Currently I am checking if the file name is longer than 255 characters and just truncating it (while keeping the extension intact), but this doesn't work since move_upload_file() uses the full file path when creating the new file - which is longer than 255 characters. So it seems like you have to know the full length of the path + file name and deal with that - except that means the file name length can't truly use all 255 characters. Any best practices regarding this? My online searching just comes up with results about checking if a file name equals something specific or a specific extension.

Thanks!

    First thing I'd suggest is front-end verification. If you form field has a character limit and you have some JS checking the inputs prior to form submission, it's perhaps less likely to be a problem?

    Of course, management probably wants to know how long it will take to whip up the JS 😉

    From the notes at [man]move_uploaded_file/man:

    Yousef Ismaeil Cliprz wrote:
    <?php
    
    /**
    * Check $_FILES[][name] length.
    *
    * @param (string) $filename - Uploaded file name.
    * @author Yousef Ismaeil Cliprz.
    */
    function check_file_uploaded_length ($filename)
    {
        return (bool) ((mb_strlen($filename,"UTF-8") > 225) ? true : false);
    }

    Looks fairly helpful?

      You should be careful using any uploaded file names to store user input. This opens the door for hackers to over-write important files. Keep in mind that when uploading files, each is given a (very short) filename usually something like /tmp/fsfasdfsfsafsf

      Do you really need all the path info provided with the original file?

        sneakyimp wrote:

        You should be careful using any uploaded file names to store user input. This opens the door for hackers to over-write important files.

        Not to mention uploaders overwriting each others' files by using the same name.

          Thanks for the replies guys!

          dalecosp;11048869 wrote:

          First thing I'd suggest is front-end verification. If you form field has a character limit and you have some JS checking the inputs prior to form submission, it's perhaps less likely to be a problem?

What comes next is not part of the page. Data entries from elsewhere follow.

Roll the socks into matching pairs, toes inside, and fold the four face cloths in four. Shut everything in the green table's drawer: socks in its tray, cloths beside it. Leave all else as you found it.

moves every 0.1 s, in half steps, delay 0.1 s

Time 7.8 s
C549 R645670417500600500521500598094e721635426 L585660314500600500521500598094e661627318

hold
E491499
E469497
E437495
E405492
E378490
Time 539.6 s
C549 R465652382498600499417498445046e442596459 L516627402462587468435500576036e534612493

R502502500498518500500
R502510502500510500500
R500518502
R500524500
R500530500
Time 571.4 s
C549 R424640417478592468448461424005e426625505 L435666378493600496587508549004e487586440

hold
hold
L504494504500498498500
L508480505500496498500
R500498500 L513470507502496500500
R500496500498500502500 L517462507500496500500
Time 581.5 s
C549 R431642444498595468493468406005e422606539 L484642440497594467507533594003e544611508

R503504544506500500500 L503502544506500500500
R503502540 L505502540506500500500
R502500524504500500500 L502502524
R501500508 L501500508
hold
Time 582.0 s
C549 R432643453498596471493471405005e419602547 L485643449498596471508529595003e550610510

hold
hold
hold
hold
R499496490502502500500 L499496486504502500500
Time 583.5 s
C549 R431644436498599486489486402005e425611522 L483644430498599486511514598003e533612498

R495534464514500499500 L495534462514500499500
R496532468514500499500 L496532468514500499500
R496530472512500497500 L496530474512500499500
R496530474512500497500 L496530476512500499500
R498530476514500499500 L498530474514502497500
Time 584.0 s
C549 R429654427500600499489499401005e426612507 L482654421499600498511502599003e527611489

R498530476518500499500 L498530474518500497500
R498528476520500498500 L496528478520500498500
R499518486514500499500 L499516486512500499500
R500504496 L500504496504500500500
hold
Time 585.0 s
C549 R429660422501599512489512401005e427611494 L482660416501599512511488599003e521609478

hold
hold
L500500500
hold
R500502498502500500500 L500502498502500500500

          I do have client-side verification for this, as well as file size and extension (there are server-side checks, too, of course).

          dalecosp;11048869 wrote:

          Looks fairly helpful?

          It is, and I have something similar. The issue is when you move the file, the destination path has a cap as well - which includes the new file name. My intention is to keep as much of the original file name as possible, mostly for reference so when a potential client uploads 5 files, they can be easily referenced. We are prepending their name and company (if entered) to the file name to avoid overwriting existing files (though I believe my manager moves them every now and then). If neither the name or company is entered, then a Unix timestamp is prepended.

          sneakyimp;11048941 wrote:

          You should be careful using any uploaded file names to store user input. This opens the door for hackers to over-write important files. Keep in mind that when uploading files, each is given a (very short) filename usually something like /tmp/fsfasdfsfsafsf

          I am not sure what you mean by "to store user input". The files are stored in a specific folder. I'm not sure how a hacker would be able to overwrite important files. Am I missing something?

          sneakyimp;11048941 wrote:

          Do you really need all the path info provided with the original file?

          No, but I have to provide the destination path.

          Weedpacket;11048945 wrote:

          Not to mention uploaders overwriting each others' files by using the same name.

          We are prepending their name and company name to the file. If neither are entered then a Unix timestamp is prepended. My manager is not really concerned if there happens to be a file overwritten because so few people use the file upload feature. shrug

          In any case, my manager just instructed me to cap it at 100 characters and be done with it, so that is what I have done.

            Why not just a table with 2 columns path_on_disk, original_upload_name and then you can be sure to have unique paths on disk (by checking if the path exists in the db before moving). Also, then you're not concatenating a bunch of things together and hoping the result isn't too long.

            As for the security/hacker risk, if I upload a file with name ../../../../../../usr/sbin/some_app and you don't do any cleaning of that path, simply prepending your specific path in front does not fix the problem this causes. If that's all you do, you end up with /path/to/your/upload/folder/../../../../../../../path/to/executable see the problem?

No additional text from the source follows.